Numerical Simulation of Complex Flows of Fibre Reinforced Composites

Abstract

Complex laminar flows of incompressible fluids have been investigated numerically. Both Newtonian and generalised non–Newtonian fluids are simulated, whilst for generalised non–Newtonian fluids, two shear thinning models, i.e., Bird–Carreau and Power law, are employed. Both models are. For numerical investigation the flow problem adopted is two–dimensional axisymmetric periodically constricted tube. The frame of reference used in the investigation is cylindrical polar co–ordinates. For the simulation two–dimensional momentum transport equation is solved using a Finite Element Method (FEM). Numerical scheme used is known as Taylor–Galerkin/pressure–correction algorithm.

In open literature this problem is simulated only for single aspect ratio (amplitude) of the undulation in the absence of fibres. Whereas, in this research investigation principal aim is introduction of fibre reinforced composite material. Different aspect ratios of undulation are also simulated at various inertial forces. For comparison purpose with other experimental results as well as numerical prediction, initially, flow is considered for constant viscosity Newtonian fluids through periodically constricted tube. Subsequently, from dilute to semi–dilute rigid rod like fibre suspended in all fluid models, i.e., constant viscosity, Bird–Carreau and Power law fluids have been examined.

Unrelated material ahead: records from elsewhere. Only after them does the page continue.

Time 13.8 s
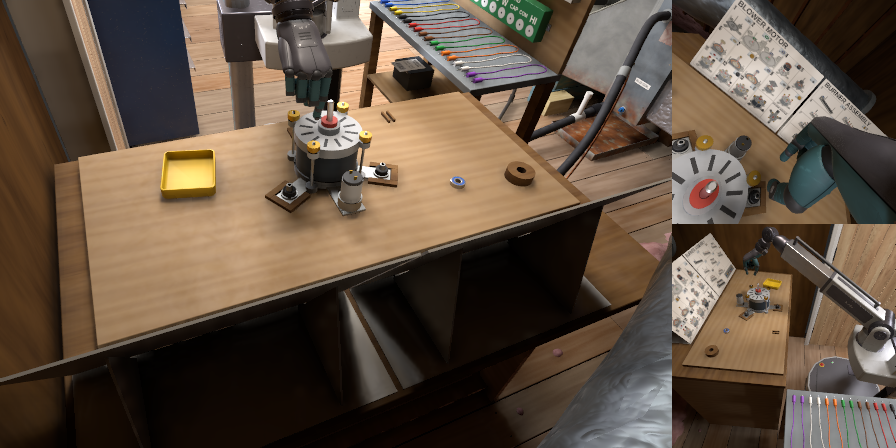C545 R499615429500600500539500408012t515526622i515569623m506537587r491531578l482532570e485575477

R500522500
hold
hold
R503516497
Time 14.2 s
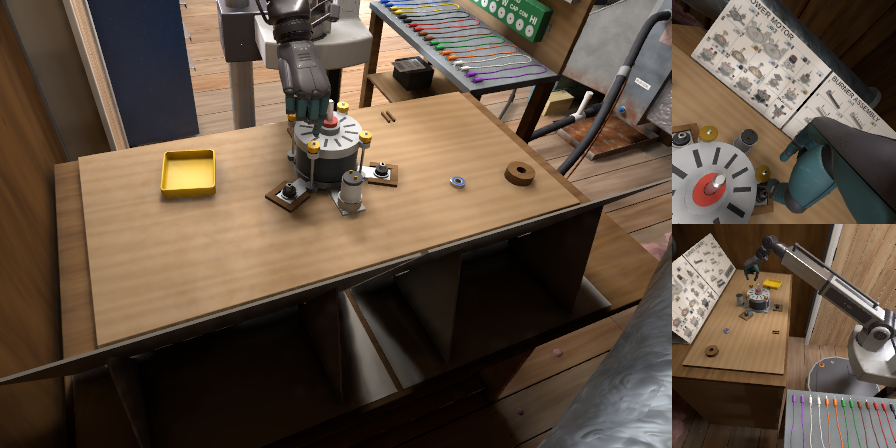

For different undulation levels of periodically constricted tube, the critical values of the Reynolds number have been identified, where beginning of embryo recirculation region starts. As inertial force increases, augmentation of vortex is observed in the undulation region. While, introducing fibres vortices shrinks in length and intensity. For Newtonian, power law and Bird–Carreau models pressure isobars are also demonstrated. In all levels of fibre concentration, the graphical illustration of calculated data for friction factor as well as empirical relationships is illustrated for all undulation aspect ratios.